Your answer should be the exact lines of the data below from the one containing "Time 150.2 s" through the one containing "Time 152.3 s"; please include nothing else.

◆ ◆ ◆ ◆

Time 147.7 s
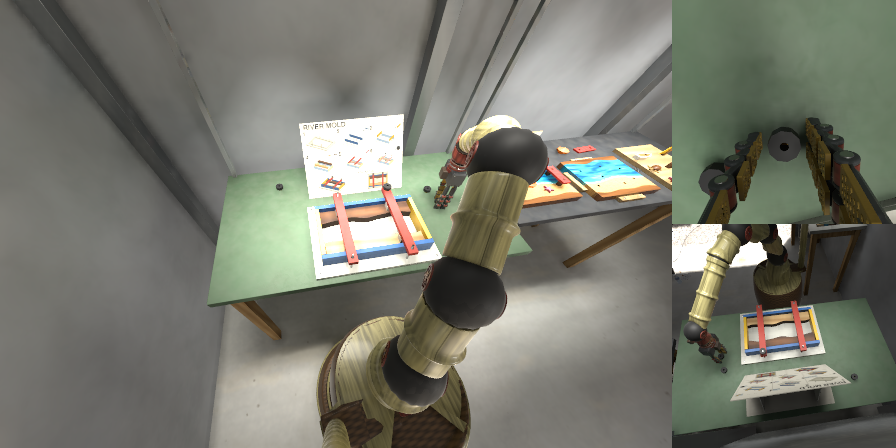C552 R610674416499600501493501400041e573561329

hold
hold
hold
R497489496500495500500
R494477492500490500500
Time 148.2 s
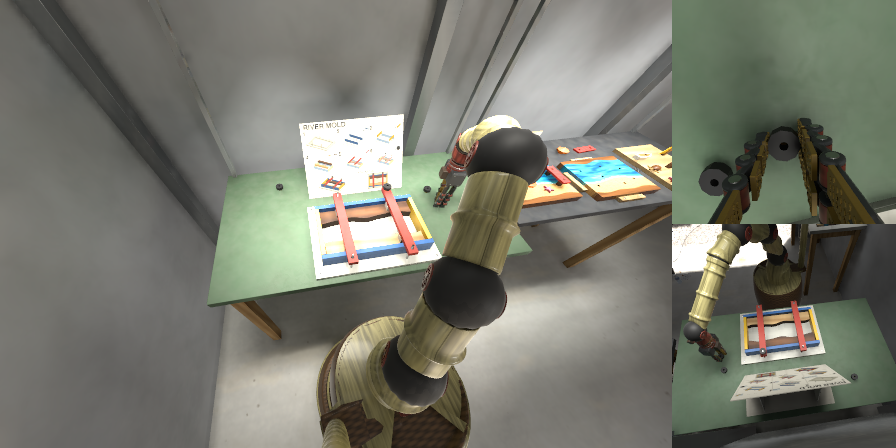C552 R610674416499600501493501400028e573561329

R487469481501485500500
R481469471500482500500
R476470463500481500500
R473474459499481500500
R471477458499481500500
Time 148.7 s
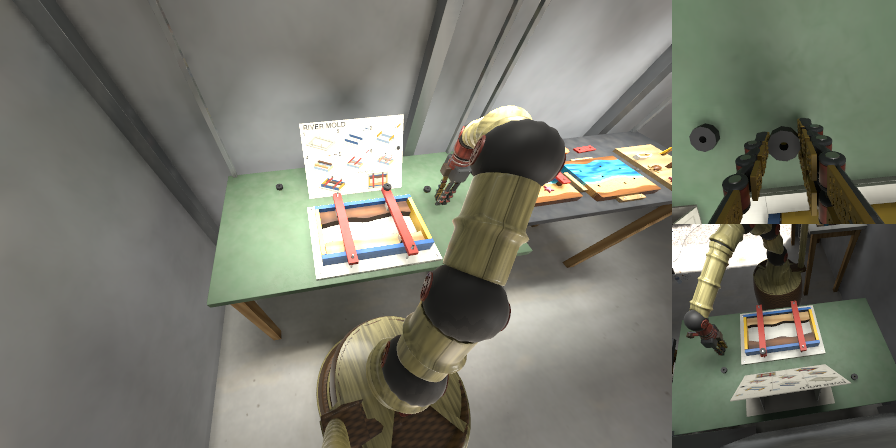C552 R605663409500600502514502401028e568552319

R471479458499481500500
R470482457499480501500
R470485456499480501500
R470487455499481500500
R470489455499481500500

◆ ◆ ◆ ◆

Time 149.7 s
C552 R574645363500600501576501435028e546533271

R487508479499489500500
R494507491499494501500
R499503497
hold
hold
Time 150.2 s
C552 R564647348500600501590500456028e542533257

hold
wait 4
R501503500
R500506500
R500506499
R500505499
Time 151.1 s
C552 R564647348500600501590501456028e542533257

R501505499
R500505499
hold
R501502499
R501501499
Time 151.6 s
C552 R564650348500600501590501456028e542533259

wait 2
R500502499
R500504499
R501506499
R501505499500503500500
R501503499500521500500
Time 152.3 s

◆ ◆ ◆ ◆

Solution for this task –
Time 150.2 s
C552 R564647348500600501590500456028e542533257

hold
wait 4
R501503500
R500506500
R500506499
R500505499
Time 151.1 s
C552 R564647348500600501590501456028e542533257

R501505499
R500505499
hold
R501502499
R501501499
Time 151.6 s
C552 R564650348500600501590501456028e542533259

wait 2
R500502499
R500504499
R501506499
R501505499500503500500
R501503499500521500500
Time 152.3 s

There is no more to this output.